Makes you write code like this...
if ((ent = dynamic_cast(what)) && ent->GetGISClass() == gis_Composite) true;
At least C++ isn't judgmental.

Monday, March 07, 2011

Instancing Numbers


A quick stat on instancing performance. There are a lot of OpenGL posts with developers posting their instancing performance numbers, and others asking, so here's X-Plane.

On a 2.8 ghz Mac Pro (a few years old) with an ATI 4870 and OS X 10.6.6, we can push 87,000 meshes at just under 60 fps using instancing. The average instance call is pushing 32 instances per draw call.

Don't Go Anywhere!

I'm debugging X-Plane's autogen engine. In debug mode, with no inlining, optimizations, and a pile of safety checks, the autogen engine is not very fast. Fortunately, my main development machine has 8 cores, and the autogen engine is completely thread-crazy. The work gets spooled out to a worker pool and goes...well, about 8 times as fast.

All is good and I'm sipping my coffee when I hit a break-point. Hrm...looks like we have a NaN. Well, we divided by a sum of some elements of a vector. What's in the vector?
print ag_block.spellings_s.[0].widths[1]
Ah...8 tiles. At this point I am already dead. If you've debugged threaded apps you already know what went wrong:
  • The array access operator in vector is really a function call (particularly in debug mode - we jam bounds checks in there).
  • GDB has to let the application 'run' to run the array operator, and at that instant, the sim's thread can switch.
  • The new thread will run until it hits some kind of break-point.
  • If you have 8 threads running the same operation, you will hit the break point you expect...but from the wrong thread.
To say this makes debugging a bit confusing is an understatement.

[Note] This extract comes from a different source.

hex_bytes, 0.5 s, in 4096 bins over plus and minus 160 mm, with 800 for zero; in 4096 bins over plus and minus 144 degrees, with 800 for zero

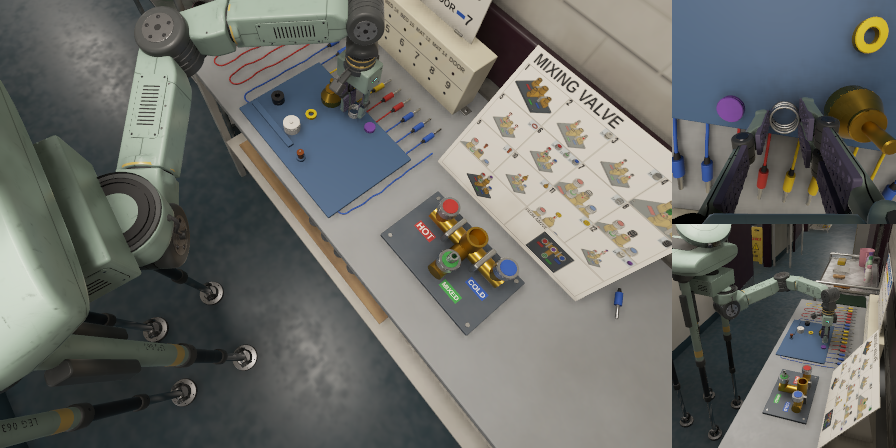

A brute force solution is to turn off threading - in X-Plane you can simply tell the sim that your machine has one core using the command line. But that means slow load times.

Fortunately gdb has these clever commands:
set scheduler-locking on
set scheduler-locking off
When you set scheduler locking on, the thread scheduler can't jump threads. This is handy before an extended inspection session with STL classes. You can apparently put the scheduler into 'step' mode, which will switch on run but not on step, but I haven't needed that yet.

Sunday, March 06, 2011

CSM for Dummies

This quote from NVidia's GPU Programming Guide amused me:
There are many techniques available. However, the general recommendation is
that unless you know what you are doing you should just implement simple
multi-tap cascaded shadow maps.
Or put another way:
If you have no idea what the hell you're doing, try cascaded shadow maps -- what could go wrong?
Oh wait, X-Plane 10 uses CSM. Well, I guess that's for the best...

(The guide also suggests that "3 levels are sufficient to provide good shadow detail for any scene." Have they seen our scene graph?)